The test for a charitable exemption as set forth by the Illinois Supreme Court 50 years ago in Methodist Old Peoples Home v. Korzen. A charity must prove by clear and convincing evidence that it:

  1. Has no capital, capital stock or shareholders;
  2. Earns no profits or dividends, but rather derives its funds mainly from private and public charity and holds them in trust for the purposes expressed in the charter;
  3. Dispenses charity to all who need it and apply for it;
  4. Does not provide gain or profit in a private sense to any person connected with it; and
  5. Does not place any obstacles in the way of those who need and would avail themselves of the charitable benefits it dispenses.

In applying these standards to the facts in the case, the Court agreed with the Department that Midwest Palliative and Hospice Care Center earned nearly all its revenue from fees charged to patients. As such, its primary purpose was not to provide charity but to provide services to paying customers.

The reason why the adjacent palliative care center can enjoy an exemption while its neighboring hospice center cannot is less clear. According to the Court, the palliative care center’s exemption does not influence whether the hospice care center should be exempt because the palliative care center received its exemption through a stipulation with the Department that did not create a precedent for the hospice care center and because the two institutions are, in fact, separate entities.
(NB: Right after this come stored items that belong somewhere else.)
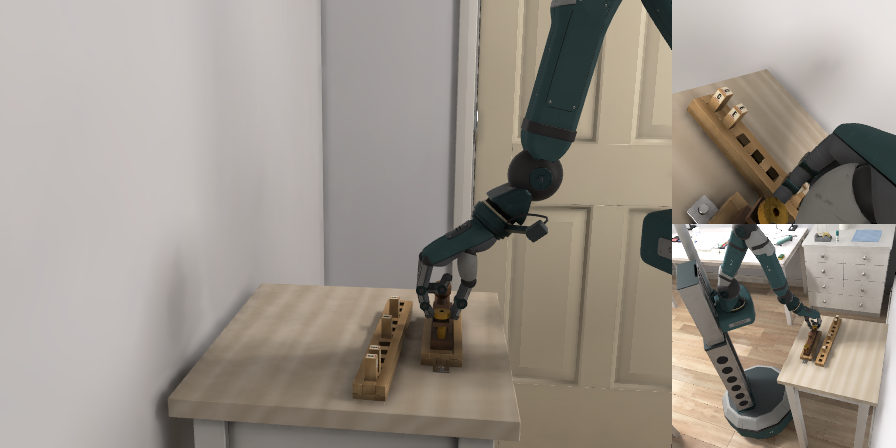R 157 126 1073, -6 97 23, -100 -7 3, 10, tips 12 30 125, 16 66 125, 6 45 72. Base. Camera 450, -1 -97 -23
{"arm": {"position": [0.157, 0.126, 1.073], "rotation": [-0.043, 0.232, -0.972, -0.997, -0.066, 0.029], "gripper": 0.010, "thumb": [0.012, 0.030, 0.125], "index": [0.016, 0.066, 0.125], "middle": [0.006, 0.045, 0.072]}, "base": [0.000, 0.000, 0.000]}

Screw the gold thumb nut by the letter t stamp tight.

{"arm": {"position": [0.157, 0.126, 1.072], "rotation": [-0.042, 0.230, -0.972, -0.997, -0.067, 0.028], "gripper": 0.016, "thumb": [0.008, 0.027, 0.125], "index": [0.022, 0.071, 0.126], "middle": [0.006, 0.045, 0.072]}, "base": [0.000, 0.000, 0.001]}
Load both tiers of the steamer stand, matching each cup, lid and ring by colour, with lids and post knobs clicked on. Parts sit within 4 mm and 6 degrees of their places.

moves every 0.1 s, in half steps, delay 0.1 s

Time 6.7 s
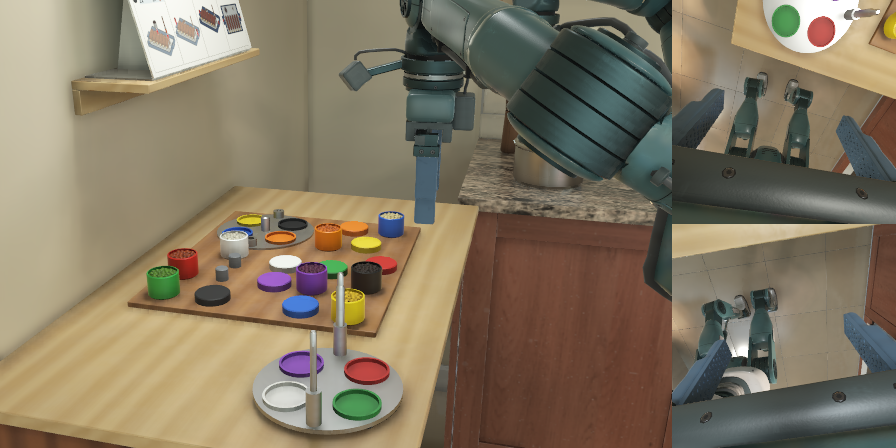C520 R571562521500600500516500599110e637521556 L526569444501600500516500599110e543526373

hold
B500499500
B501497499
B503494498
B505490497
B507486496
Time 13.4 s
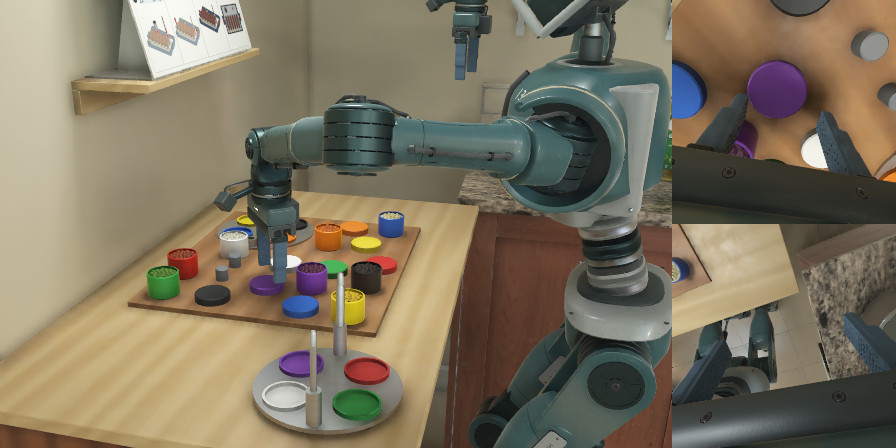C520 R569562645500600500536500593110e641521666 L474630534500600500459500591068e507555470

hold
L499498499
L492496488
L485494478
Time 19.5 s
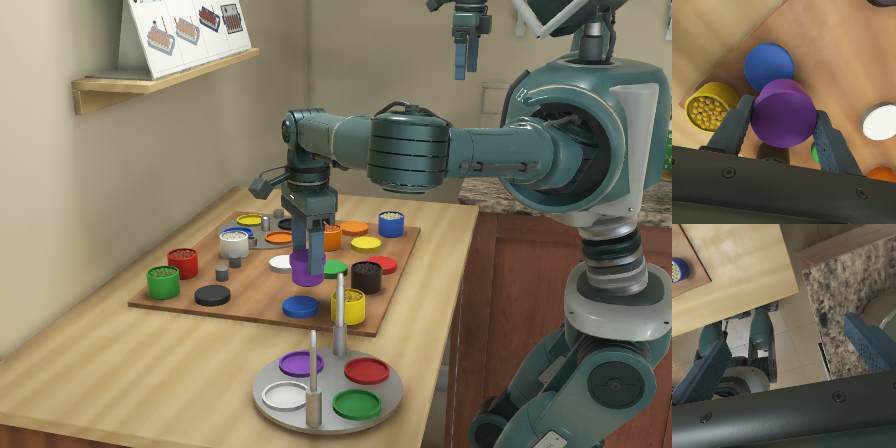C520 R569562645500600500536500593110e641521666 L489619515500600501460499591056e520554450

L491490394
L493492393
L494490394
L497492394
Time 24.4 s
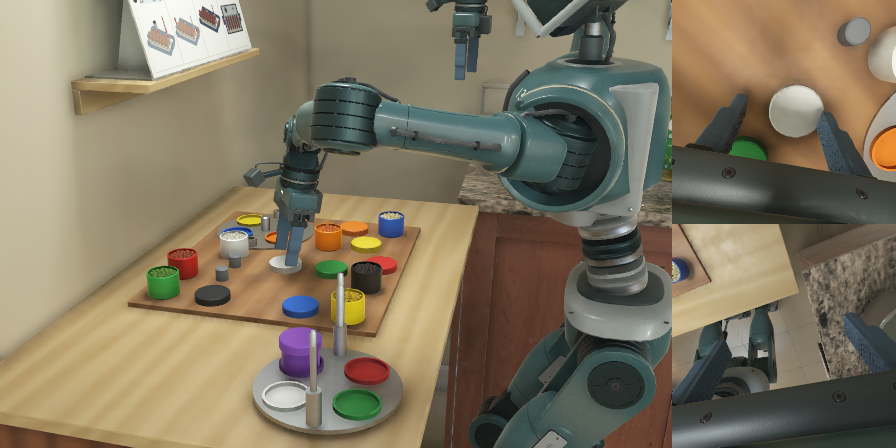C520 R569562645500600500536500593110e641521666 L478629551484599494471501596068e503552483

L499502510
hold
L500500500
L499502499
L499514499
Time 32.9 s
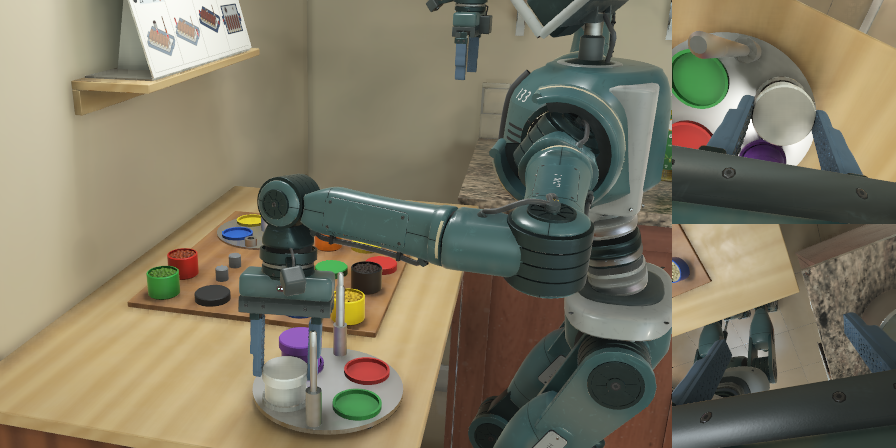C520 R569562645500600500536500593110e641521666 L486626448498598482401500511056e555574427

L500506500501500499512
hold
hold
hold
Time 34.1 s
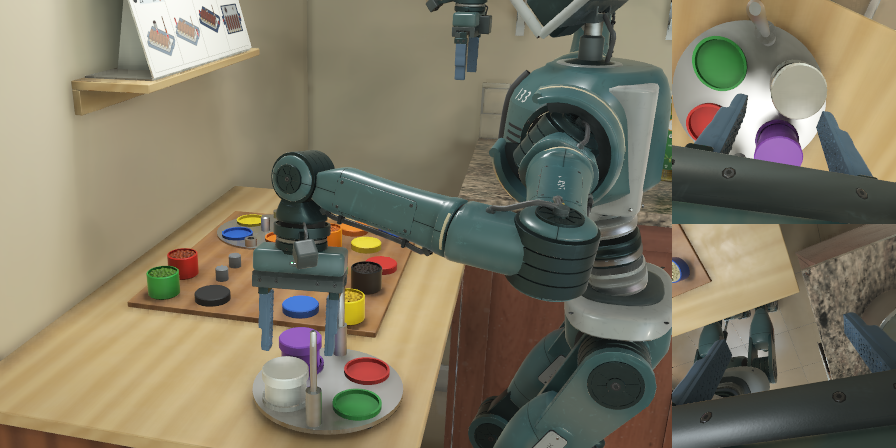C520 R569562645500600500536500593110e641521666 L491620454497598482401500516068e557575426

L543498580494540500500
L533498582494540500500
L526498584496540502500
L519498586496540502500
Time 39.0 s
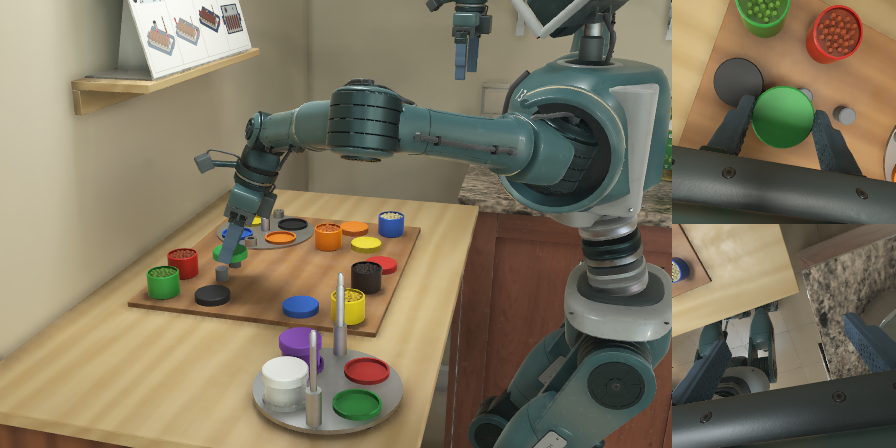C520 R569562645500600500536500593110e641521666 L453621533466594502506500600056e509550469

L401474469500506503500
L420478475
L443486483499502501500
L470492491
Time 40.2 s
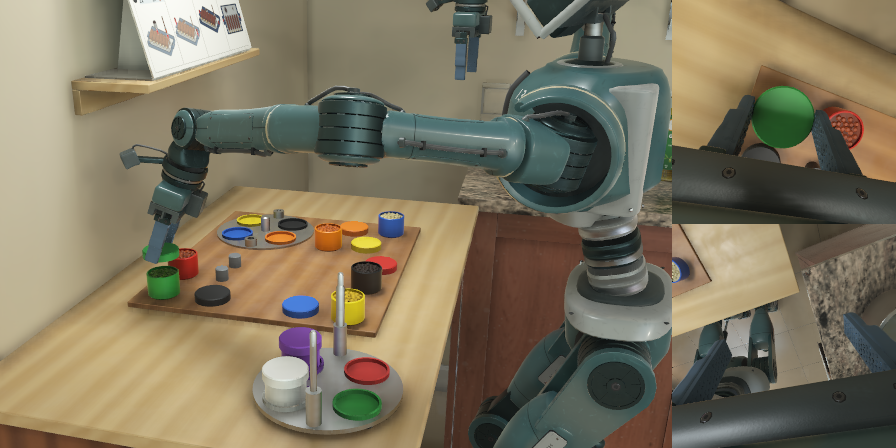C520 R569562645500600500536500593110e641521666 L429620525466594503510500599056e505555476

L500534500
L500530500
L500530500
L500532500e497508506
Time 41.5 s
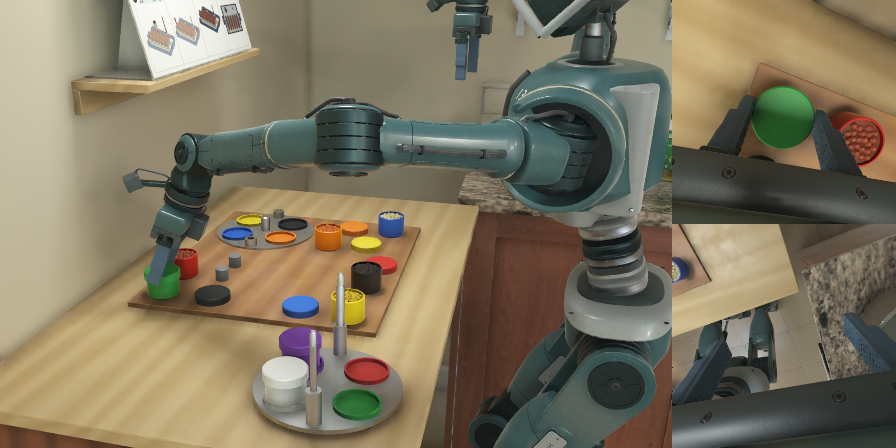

Given the size and scope of these kinds of facilities, whether they are tax-exempt has a significant impact on both the tax base of local school districts and the tax burden of residents and businesses. This most recent decision is consistent with other recent decisions that establish a high bar for charitable exemptions and seems to demonstrate the pendulum swinging toward taxation of health care facilities unless a persuasive case for their charitable attributes can be made.